Auzan told Interfax that he had not decided whether he would take Pamfilova's job if offered.

“I had completely different plans, but I realize that the council must be preserved at all costs. I'm not prepared to say either yes or no at the moment,” Auzan said.

Auzan also bemoaned Pamfilova's resignation, saying in a commentary published Friday that it "means nothing good for the council's activities."

Auzan said the council's members had joined the body because they trusted that Pamfilova could "solve difficult issues" and "translate" the council's proposals into "special terms" understood by the Kremlin and the government, according to the article on Russky Zhurnal's web site.

Liberal Democratic Party leader Vladimir Zhirinovsky predicted that the new council head would be just the opposite of Pamfilova: a "controllable, gentle" person who would "do as he is told."

Zhirinovsky said in a statement that Pamfilova had tried "to keep a neutral position" without siding with any group but failed and "decided to leave in order not to discredit her name."

In an odd twist, Zhirinovsky said Saturday that he was ready to replace Pamfilova himself if the Kremlin approved, Interfax reported.

He said he was a good fit for the job because he is a member of the opposition, a professional lawyer and, unlike Auzan, well-known nationwide.

Zhirinovsky's party brands itself as opposition, but it consistently toes the Kremlin line.

Pamfilova had faced mounting calls to quit after criticizing the actions of pro-Kremlin youth groups as bordering on extremism. Just on Thursday, a senior United Russia official, Alexei Chadayev, said she should resign if she insisted on getting involved in political issues.

Chadayev was referring to Pamfilova's recent criticism of an exhibit at the pro-Kremlin youth camp at Lake Seliger that depicted Alexeyeva and opposition leaders Eduard Limonov and Boris Nemtsov as fascists.

"I think that if Pamfilova can't wait to do politics, she should resign as head of her council and join a political party of her choosing," Chadayev told the United Russia web site ER.ru.

Pamfilova, speaking to Ekho Moskvy radio on July 27, called members of the pro-Kremlin youth group Stal, which made the exhibit, "tamed animals of our spin doctors" and said they were "selling their souls to the devil."

She also accused pro-Kremlin youth, without naming a particular group, of book burning, apparently referring to a publicity stunt in 2002 by the now-defunct Moving Together group, which burned books by writer Vladimir Sorokin in central Moscow.

Nashi, the successor to Moving Together, said last week that Pamfilova was defaming its members and threatened to sue her.

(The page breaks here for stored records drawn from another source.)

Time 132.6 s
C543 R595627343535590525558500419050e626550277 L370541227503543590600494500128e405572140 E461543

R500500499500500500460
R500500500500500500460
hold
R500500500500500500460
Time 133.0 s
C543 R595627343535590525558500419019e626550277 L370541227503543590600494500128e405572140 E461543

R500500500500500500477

Last fall, Nashi activists called for Pamfilova's dismissal after she condemned them for “persecuting” journalist Alexander Podrabinek for his criticism of World War II veterans.

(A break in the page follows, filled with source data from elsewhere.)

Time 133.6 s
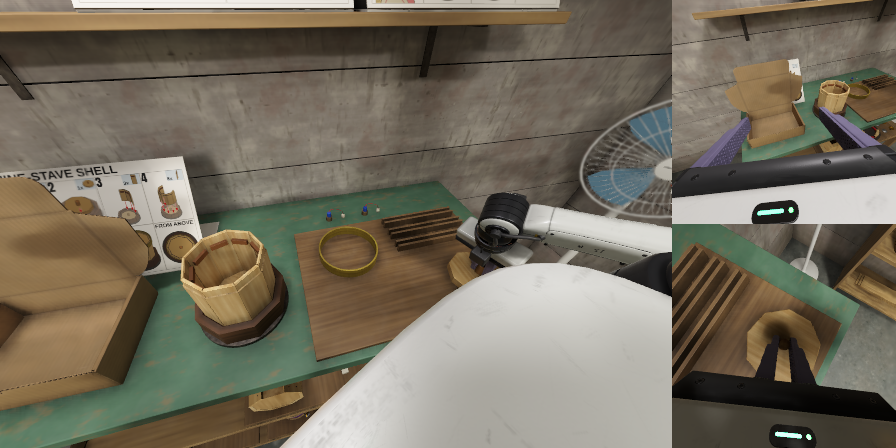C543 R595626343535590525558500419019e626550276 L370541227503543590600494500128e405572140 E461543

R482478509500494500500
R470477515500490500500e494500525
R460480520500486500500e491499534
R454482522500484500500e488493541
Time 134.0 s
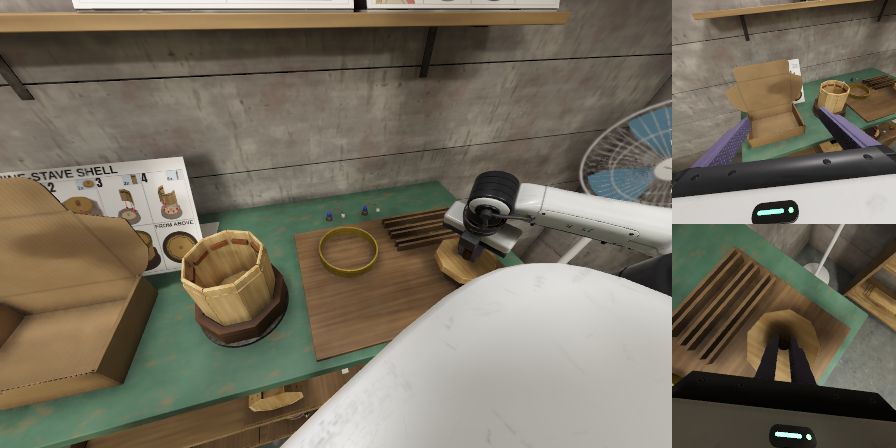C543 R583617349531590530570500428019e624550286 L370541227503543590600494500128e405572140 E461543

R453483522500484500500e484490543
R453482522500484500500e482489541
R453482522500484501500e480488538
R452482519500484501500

Pamfilova, 56, a native of Uzbekistan and 1976 graduate of Moscow Energy University, worked as social care minister between 1991 and 1994 and a Duma deputy from 1993 to 1999.

She was appointed as head of the Kremlin's human rights commission in 2002 by then-President Vladimir Putin. The commission was renamed a council in 2004.

Auzan, 56, a Norilsk native and 1979 graduate of Moscow State University, would "continue the dialog with the civil society," said Alexei Makarkin, an analyst with the Center for Political Technologies, Interfax reported.

Alexei Malashenko, an analyst with the Carnegie Moscow Center, concurred that Auzan would be a good replacement, saying he is "very charismatic, energetic and clever," and "almost always says what he thinks" and "treats himself and his partners with respect," Interfax reported.

Auzan is president of the Association of Independent Centers of Economic Analysis, a member of the business lobbying groups Opora and Delovaya Rossia, and a senior professor in Moscow State University's economics department.